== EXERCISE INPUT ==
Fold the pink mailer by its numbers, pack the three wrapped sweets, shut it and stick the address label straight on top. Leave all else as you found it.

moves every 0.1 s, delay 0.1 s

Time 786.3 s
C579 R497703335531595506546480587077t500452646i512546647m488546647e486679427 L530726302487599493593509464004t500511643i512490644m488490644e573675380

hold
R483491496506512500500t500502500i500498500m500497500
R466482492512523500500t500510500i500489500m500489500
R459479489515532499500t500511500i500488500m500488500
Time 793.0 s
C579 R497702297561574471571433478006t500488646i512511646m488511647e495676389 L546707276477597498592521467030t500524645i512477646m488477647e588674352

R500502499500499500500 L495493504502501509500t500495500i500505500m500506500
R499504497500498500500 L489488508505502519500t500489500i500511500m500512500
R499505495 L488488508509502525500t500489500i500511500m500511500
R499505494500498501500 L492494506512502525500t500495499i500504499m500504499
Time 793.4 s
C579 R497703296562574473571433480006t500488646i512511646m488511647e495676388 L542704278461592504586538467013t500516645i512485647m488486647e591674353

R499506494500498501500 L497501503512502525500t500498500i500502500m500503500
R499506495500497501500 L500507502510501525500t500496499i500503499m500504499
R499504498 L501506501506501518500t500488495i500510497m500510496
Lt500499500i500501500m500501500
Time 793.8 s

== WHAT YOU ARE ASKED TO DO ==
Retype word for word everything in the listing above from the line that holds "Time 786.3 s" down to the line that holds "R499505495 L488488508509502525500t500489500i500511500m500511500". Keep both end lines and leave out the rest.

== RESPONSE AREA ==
Time 786.3 s
C579 R497703335531595506546480587077t500452646i512546647m488546647e486679427 L530726302487599493593509464004t500511643i512490644m488490644e573675380

hold
R483491496506512500500t500502500i500498500m500497500
R466482492512523500500t500510500i500489500m500489500
R459479489515532499500t500511500i500488500m500488500
Time 793.0 s
C579 R497702297561574471571433478006t500488646i512511646m488511647e495676389 L546707276477597498592521467030t500524645i512477646m488477647e588674352

R500502499500499500500 L495493504502501509500t500495500i500505500m500506500
R499504497500498500500 L489488508505502519500t500489500i500511500m500512500
R499505495 L488488508509502525500t500489500i500511500m500511500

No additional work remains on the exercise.